Controls the stopping condition for beam search. It accepts the following values: True, where the generation stops as soon as there are best_of complete candidates; False, where an heuristic is applied and the generation stops when is it very unlikely to find better candidates; "never", where the beam search procedure only stops when there cannot be better candidates (canonical beam search algorithm).


  • stop

List of strings (words) that stop the generation when they are generated. The returned output will not contain the stop strings.


  • stop_token_ids

List of token IDs that stop the generation when they are generated. The returned output will contain the stop tokens unless the stop tokens are special tokens (e.g. EOS).

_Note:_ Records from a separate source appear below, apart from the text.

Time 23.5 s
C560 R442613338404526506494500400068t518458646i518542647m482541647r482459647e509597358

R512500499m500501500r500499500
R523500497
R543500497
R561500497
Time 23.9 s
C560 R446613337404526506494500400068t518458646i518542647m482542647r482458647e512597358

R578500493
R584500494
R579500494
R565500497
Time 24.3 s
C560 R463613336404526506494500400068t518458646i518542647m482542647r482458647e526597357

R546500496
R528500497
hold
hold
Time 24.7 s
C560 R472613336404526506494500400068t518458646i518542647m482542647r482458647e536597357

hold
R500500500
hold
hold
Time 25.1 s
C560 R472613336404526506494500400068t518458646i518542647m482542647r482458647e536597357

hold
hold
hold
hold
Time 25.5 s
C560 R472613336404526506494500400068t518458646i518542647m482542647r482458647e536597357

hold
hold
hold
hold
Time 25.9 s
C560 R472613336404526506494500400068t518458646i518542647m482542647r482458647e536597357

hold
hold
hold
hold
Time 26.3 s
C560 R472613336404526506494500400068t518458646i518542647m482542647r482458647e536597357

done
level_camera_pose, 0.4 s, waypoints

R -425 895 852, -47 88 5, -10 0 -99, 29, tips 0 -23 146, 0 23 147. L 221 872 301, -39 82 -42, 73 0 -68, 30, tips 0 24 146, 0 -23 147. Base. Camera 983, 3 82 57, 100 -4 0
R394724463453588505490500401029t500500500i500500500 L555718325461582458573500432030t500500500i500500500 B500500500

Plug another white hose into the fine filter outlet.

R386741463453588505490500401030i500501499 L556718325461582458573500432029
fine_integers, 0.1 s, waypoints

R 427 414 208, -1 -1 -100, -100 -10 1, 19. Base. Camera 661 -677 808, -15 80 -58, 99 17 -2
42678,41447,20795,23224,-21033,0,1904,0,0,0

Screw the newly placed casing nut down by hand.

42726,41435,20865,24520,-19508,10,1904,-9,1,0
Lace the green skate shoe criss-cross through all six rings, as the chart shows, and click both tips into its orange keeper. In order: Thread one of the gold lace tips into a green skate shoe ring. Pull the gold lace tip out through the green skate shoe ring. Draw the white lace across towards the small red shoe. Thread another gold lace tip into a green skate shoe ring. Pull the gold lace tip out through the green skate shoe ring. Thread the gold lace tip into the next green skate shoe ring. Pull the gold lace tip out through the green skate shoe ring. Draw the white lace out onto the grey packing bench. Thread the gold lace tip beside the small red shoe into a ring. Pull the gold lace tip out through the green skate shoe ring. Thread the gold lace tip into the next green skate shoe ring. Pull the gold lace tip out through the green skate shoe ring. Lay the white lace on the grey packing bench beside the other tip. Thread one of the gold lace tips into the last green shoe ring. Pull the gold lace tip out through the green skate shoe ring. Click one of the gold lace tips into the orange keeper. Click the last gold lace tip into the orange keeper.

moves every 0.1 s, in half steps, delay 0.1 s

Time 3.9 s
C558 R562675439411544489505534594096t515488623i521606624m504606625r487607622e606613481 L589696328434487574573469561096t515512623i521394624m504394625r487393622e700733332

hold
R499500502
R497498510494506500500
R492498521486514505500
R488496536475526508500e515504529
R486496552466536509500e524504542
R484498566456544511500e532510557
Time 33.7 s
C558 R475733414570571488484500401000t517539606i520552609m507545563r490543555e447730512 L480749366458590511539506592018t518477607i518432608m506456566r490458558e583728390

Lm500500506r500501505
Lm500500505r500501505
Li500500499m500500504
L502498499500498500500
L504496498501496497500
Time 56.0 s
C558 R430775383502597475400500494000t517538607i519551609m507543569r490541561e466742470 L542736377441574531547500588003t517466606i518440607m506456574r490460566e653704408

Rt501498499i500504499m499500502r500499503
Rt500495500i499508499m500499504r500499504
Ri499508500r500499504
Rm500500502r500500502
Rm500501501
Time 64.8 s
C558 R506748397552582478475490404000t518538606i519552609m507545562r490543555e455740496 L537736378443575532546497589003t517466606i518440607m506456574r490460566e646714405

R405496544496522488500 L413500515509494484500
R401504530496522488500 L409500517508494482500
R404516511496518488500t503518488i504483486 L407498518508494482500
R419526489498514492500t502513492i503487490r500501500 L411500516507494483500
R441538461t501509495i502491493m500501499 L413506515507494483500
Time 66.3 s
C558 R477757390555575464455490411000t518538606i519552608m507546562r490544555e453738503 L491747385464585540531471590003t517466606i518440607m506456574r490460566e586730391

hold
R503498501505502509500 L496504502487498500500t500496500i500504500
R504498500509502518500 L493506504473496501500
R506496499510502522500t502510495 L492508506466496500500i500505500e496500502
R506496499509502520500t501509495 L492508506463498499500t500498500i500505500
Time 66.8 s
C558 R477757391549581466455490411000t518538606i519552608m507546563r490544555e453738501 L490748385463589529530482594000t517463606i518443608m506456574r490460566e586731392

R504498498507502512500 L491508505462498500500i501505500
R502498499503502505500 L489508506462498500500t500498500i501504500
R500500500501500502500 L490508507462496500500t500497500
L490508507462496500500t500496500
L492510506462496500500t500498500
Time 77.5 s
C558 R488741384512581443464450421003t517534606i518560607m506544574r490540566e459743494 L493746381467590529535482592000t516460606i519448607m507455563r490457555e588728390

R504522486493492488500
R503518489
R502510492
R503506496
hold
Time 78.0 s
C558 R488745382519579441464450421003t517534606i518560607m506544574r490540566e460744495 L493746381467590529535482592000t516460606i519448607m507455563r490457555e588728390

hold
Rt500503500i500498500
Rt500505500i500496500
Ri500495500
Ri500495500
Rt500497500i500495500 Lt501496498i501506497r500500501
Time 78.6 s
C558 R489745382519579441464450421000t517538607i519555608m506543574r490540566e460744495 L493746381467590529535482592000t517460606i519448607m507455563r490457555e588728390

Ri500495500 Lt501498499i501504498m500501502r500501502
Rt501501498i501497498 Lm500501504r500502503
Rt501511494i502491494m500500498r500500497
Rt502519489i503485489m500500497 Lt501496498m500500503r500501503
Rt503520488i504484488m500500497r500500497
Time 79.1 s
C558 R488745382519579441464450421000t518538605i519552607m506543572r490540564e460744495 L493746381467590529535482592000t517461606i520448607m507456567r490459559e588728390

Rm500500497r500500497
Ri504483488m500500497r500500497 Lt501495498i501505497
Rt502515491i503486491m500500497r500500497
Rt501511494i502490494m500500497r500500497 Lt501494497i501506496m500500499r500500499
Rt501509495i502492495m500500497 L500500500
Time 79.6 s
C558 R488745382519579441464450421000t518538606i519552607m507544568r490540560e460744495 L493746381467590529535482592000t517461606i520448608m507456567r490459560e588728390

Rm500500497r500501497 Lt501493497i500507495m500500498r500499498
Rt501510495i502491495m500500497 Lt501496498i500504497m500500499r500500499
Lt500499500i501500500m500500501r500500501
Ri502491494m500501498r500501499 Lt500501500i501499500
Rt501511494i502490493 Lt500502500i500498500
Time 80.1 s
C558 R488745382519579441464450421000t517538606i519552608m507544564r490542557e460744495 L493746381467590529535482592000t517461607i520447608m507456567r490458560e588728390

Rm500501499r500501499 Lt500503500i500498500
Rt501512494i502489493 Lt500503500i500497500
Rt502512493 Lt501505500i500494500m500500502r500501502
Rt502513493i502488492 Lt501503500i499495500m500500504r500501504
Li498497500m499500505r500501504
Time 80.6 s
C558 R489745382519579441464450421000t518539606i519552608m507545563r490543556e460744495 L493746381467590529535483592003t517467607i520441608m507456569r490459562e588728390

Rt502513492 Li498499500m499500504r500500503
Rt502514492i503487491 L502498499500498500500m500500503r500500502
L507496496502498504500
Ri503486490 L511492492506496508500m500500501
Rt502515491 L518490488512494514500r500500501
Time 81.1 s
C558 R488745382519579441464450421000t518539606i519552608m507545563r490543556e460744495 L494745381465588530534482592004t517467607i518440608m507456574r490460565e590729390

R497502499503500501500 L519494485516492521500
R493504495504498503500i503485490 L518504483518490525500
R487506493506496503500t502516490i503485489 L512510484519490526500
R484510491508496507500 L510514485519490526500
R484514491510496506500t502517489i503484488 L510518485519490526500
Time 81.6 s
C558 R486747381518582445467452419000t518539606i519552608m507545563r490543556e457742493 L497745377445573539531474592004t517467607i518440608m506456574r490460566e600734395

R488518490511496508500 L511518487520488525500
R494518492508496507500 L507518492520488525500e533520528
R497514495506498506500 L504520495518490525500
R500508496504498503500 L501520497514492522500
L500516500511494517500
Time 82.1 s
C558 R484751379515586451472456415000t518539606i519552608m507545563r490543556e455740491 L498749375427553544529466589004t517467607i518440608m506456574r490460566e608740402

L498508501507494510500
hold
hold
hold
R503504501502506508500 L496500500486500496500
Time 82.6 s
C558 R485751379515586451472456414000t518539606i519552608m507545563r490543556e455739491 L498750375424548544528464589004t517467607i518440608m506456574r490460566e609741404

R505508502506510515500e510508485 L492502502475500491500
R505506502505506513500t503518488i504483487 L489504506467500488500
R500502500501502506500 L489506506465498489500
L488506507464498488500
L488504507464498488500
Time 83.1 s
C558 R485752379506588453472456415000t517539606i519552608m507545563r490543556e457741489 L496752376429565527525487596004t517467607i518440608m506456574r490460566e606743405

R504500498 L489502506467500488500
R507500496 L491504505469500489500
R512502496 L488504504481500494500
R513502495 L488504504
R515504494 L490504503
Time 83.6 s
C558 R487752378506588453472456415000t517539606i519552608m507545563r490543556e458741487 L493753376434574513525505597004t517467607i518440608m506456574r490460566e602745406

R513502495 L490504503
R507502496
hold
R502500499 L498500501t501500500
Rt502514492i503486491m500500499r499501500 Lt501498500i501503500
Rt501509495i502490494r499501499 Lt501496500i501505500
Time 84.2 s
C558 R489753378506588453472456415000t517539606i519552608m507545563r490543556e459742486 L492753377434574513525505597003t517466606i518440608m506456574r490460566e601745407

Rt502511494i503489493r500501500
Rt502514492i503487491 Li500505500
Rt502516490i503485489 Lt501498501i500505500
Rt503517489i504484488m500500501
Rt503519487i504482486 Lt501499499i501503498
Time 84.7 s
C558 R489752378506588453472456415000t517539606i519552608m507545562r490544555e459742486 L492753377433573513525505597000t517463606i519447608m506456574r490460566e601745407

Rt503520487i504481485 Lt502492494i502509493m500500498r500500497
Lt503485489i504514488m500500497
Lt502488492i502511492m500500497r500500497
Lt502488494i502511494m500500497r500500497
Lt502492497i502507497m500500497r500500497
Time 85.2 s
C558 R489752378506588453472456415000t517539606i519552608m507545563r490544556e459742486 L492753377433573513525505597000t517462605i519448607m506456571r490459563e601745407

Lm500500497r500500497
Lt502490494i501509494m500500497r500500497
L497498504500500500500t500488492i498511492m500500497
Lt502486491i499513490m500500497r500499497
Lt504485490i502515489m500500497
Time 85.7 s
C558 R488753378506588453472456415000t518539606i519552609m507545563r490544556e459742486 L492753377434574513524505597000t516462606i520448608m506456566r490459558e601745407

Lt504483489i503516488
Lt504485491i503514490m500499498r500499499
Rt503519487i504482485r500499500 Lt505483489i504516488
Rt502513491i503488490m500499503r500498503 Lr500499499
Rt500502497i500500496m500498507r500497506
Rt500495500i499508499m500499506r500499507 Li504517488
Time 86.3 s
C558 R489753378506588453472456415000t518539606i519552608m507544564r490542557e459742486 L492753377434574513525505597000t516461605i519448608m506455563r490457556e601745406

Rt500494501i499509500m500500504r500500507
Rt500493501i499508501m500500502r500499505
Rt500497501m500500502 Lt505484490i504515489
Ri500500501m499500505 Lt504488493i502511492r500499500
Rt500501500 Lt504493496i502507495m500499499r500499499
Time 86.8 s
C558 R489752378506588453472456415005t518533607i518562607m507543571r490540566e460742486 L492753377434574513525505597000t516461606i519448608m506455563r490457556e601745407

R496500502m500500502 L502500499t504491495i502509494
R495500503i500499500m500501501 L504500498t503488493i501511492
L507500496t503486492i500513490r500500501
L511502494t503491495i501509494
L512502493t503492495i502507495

  • include_stop_str_in_output

Whether to include the stop strings in output text. Default: False.


  • ignore_eos

Whether to ignore the EOS token and continue generating tokens after the EOS token is generated.


  • max_tokens

The maximum number of tokens to generate per output sequence.


  • logprobs

Number of log probabilities to return per output token. Note that the implementation follows the OpenAI API: The return result includes the log probabilities on the logprobs most likely tokens, as well as the chosen tokens. The API will always return the log probability of the sampled token, so there may be up to logprobs+1 elements in the response.


  • prompt_logprobs

Number of log probabilities to return per prompt token.


  • custom_token_bans

List of token IDs to ban from being generated.


  • skip_special_tokens

Whether to skip special tokens in the output. Default: True.


  • spaces_between_special_tokens

Whether to add spaces between special tokens in the output. Defaults: True.


  • logits_processors

List of LogitsProcessors to change the probability of token prediction at runtime. Aliased to logit_bias in the API request body.